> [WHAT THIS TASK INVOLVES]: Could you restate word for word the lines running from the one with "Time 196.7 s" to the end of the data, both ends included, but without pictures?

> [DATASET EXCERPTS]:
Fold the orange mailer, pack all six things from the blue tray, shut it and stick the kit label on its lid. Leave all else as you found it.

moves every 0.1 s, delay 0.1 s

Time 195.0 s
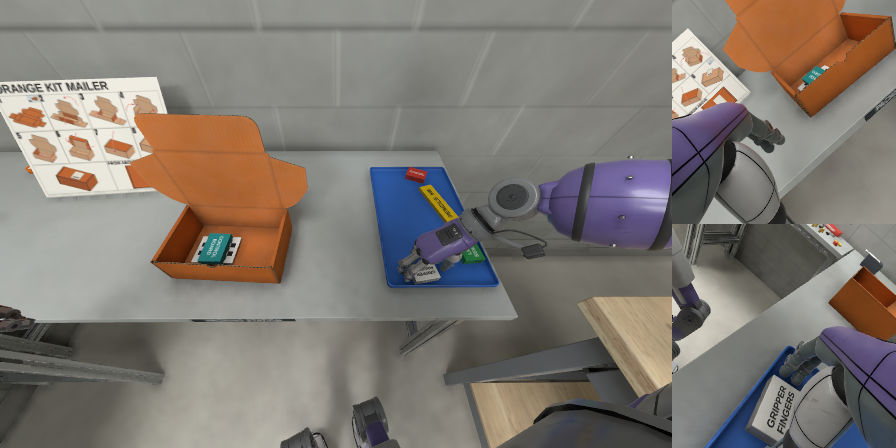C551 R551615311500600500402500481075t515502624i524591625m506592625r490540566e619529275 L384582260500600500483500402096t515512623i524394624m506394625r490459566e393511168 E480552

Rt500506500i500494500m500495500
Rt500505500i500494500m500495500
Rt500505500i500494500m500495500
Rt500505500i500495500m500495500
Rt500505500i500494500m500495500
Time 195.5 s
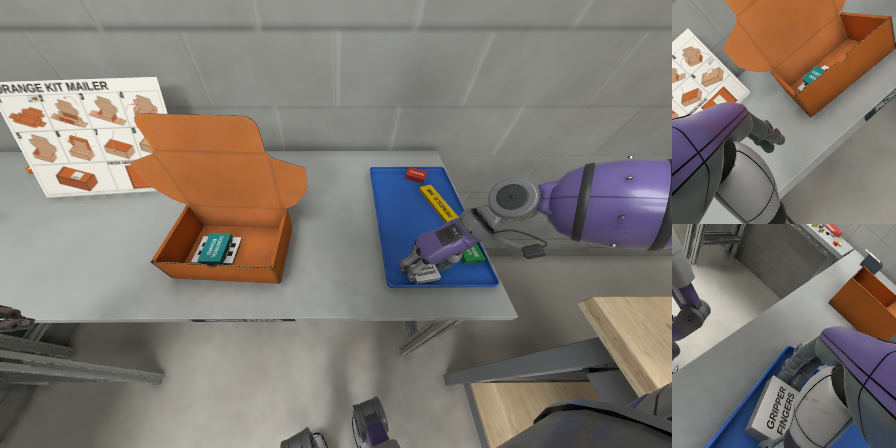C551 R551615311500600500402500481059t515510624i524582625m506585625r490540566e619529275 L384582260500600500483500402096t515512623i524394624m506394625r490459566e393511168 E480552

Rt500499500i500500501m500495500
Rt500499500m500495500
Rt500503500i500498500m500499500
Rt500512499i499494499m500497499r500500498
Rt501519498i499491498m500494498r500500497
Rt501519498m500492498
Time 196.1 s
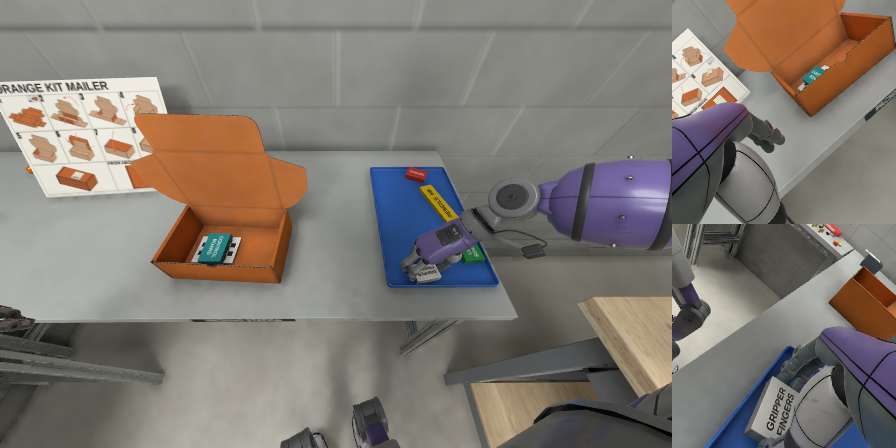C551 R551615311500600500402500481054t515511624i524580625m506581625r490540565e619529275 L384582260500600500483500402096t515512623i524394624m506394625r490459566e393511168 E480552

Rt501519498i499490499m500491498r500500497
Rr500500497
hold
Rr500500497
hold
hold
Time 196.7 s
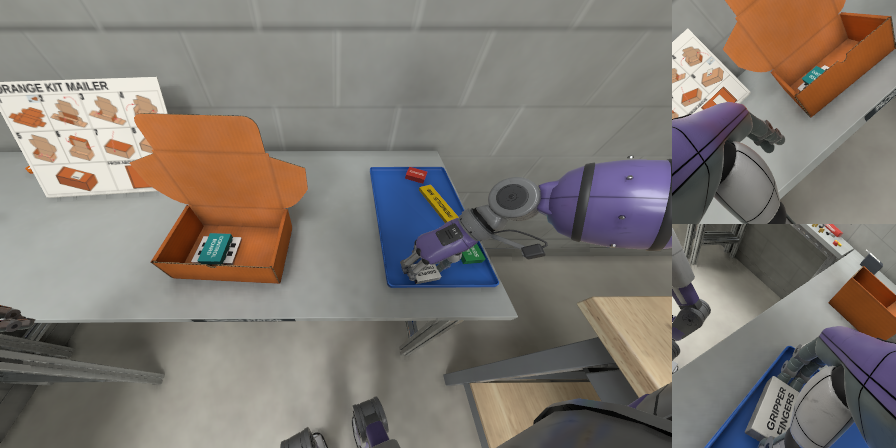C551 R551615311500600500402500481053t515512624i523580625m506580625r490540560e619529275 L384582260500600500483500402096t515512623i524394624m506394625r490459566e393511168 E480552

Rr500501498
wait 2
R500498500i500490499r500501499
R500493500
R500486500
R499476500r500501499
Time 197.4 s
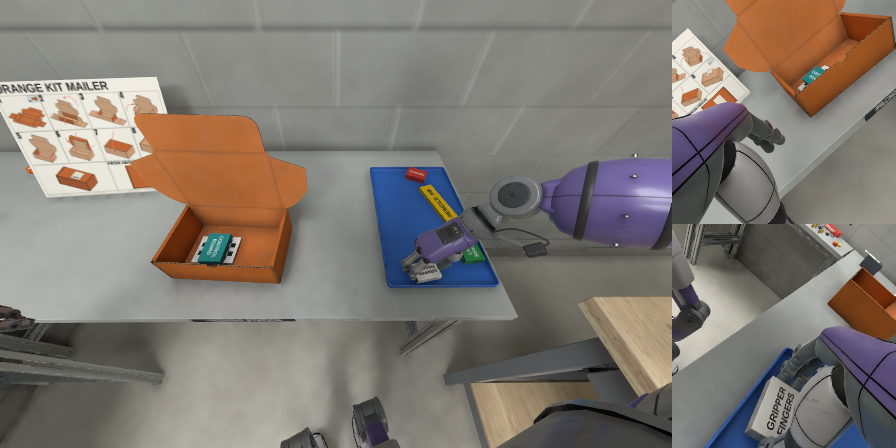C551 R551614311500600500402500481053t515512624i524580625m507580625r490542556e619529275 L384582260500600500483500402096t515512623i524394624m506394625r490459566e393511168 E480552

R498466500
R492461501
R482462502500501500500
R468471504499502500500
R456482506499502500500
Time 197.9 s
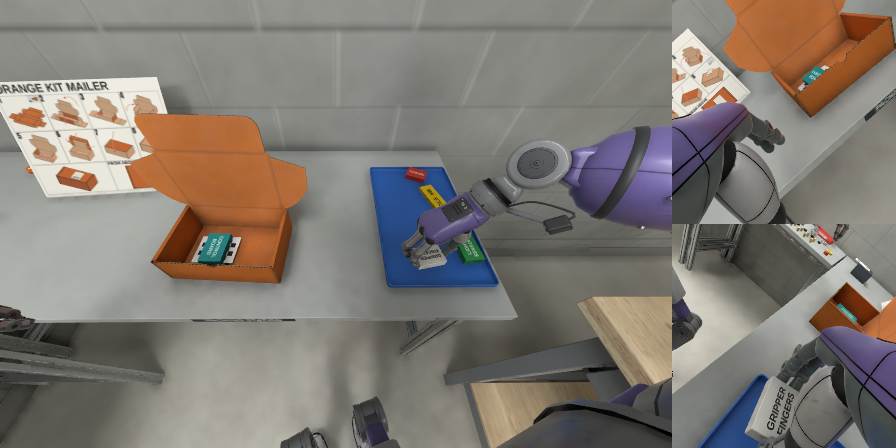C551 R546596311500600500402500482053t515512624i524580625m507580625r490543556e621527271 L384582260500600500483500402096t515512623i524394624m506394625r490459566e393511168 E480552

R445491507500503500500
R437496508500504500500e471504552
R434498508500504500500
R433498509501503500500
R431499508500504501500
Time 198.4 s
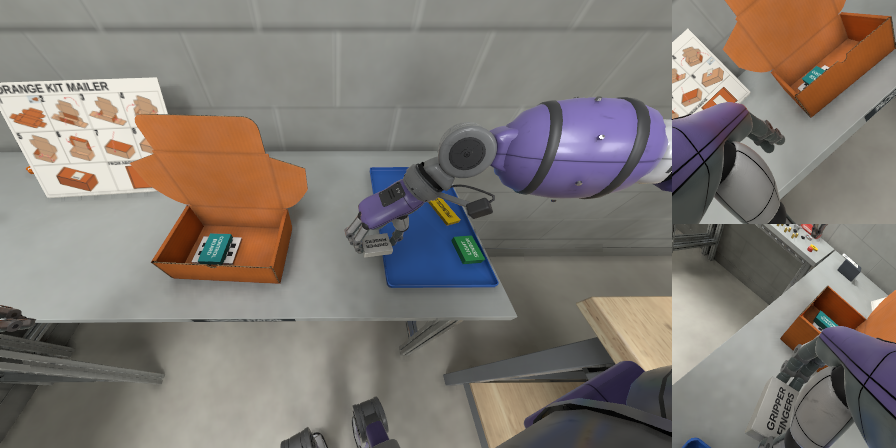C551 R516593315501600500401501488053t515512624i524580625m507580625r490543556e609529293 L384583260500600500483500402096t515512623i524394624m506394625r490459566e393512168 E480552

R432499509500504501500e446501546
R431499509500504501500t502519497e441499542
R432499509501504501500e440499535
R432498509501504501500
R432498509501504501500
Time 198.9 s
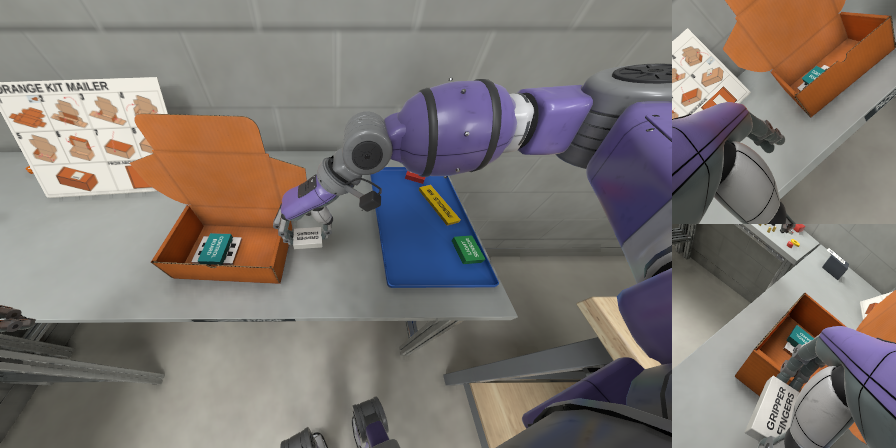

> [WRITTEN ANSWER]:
Time 196.7 s
C551 R551615311500600500402500481053t515512624i523580625m506580625r490540560e619529275 L384582260500600500483500402096t515512623i524394624m506394625r490459566e393511168 E480552

Rr500501498
wait 2
R500498500i500490499r500501499
R500493500
R500486500
R499476500r500501499
Time 197.4 s
C551 R551614311500600500402500481053t515512624i524580625m507580625r490542556e619529275 L384582260500600500483500402096t515512623i524394624m506394625r490459566e393511168 E480552

R498466500
R492461501
R482462502500501500500
R468471504499502500500
R456482506499502500500
Time 197.9 s
C551 R546596311500600500402500482053t515512624i524580625m507580625r490543556e621527271 L384582260500600500483500402096t515512623i524394624m506394625r490459566e393511168 E480552

R445491507500503500500
R437496508500504500500e471504552
R434498508500504500500
R433498509501503500500
R431499508500504501500
Time 198.4 s
C551 R516593315501600500401501488053t515512624i524580625m507580625r490543556e609529293 L384583260500600500483500402096t515512623i524394624m506394625r490459566e393512168 E480552

R432499509500504501500e446501546
R431499509500504501500t502519497e441499542
R432499509501504501500e440499535
R432498509501504501500
R432498509501504501500
Time 198.9 s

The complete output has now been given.